This post was originally published here.
Recently, we’ve encountered some problems with SCOM 2007 R2 monitoring of a BizTalk 2010 environment. The SQL Agent Job “Backup BizTalk Server (BizTalkMgmtDb)” failed, but we didn’t receive any SCOM alert about that. The first reflex was to look at the BizTalk Management Pack.
BizTalk Server Management Pack
The BizTalk Server Management Pack contains a rule, called “CRITICAL ERROR: A SQL Server agent job failed – Backup BizTalk Server”, which is responsible for alerting us in case of troubles. The rule is disabled by default, but we had already enabled the rule with an override.
Why didn’t we receive an alert?
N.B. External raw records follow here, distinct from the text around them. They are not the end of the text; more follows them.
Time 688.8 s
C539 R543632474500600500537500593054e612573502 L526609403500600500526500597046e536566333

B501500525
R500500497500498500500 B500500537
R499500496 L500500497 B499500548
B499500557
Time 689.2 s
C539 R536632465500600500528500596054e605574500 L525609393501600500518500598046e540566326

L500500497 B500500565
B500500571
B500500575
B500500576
We had a closer look at the default rule and discovered that this is the way of identifying the backup job failure:
- It’s a rule that subscribes on the event log [TypeID=”Windows!Microsoft.Windows.EventProvider”]
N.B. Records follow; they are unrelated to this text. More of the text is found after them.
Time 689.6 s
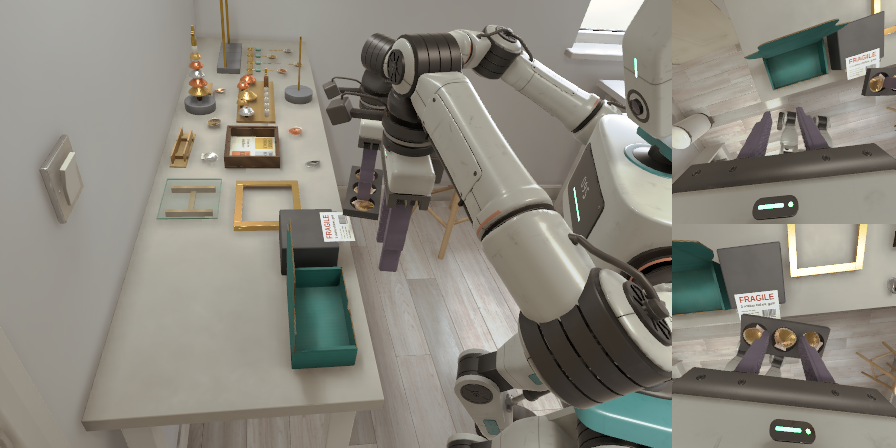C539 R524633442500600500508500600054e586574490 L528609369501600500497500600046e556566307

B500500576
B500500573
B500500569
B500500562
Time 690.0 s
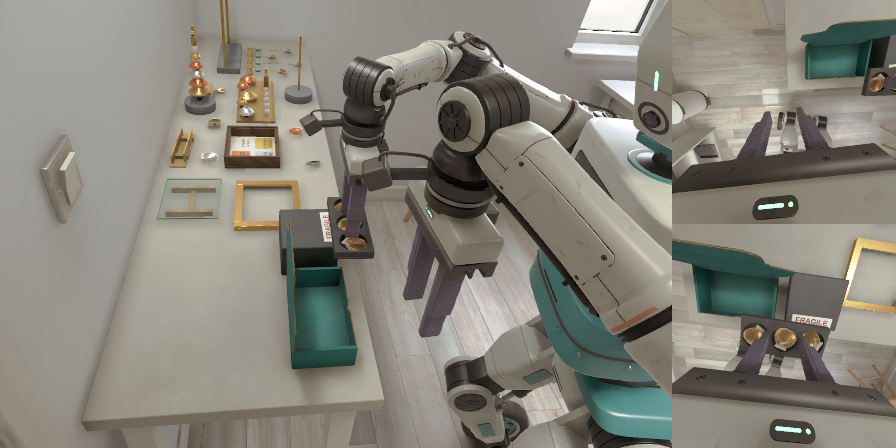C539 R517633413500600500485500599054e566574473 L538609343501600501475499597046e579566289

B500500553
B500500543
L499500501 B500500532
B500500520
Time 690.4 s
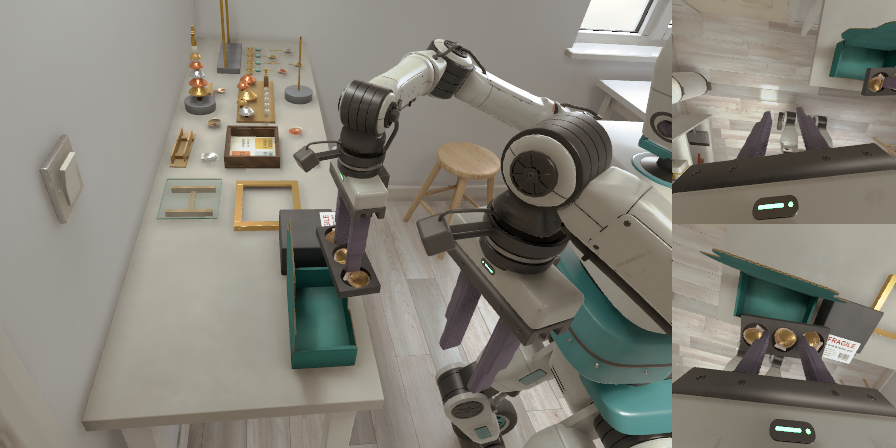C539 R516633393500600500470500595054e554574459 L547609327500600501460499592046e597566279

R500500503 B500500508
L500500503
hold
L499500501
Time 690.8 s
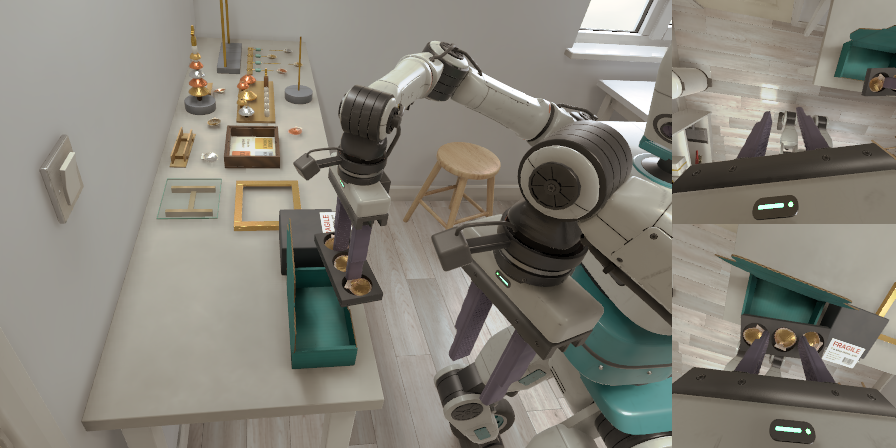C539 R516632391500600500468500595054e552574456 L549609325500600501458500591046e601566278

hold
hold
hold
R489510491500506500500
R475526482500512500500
- It looks for event log entries with ID = 208 [EventDisplayNumber equals 208] in the Application log
- The computer name is set to $Target/Property[Type=”Microsoft.BizTalk.Server.2010.ServerRole”]/ComputerName$
When the error occurred, we indeed discovered event log entries with ID 208 on the SQL server. But this rule is subscribing on the event log of the BizTalk server. Conclusion: the default rule will only work on a single box installation (SQL server and BizTalk server have the same event log).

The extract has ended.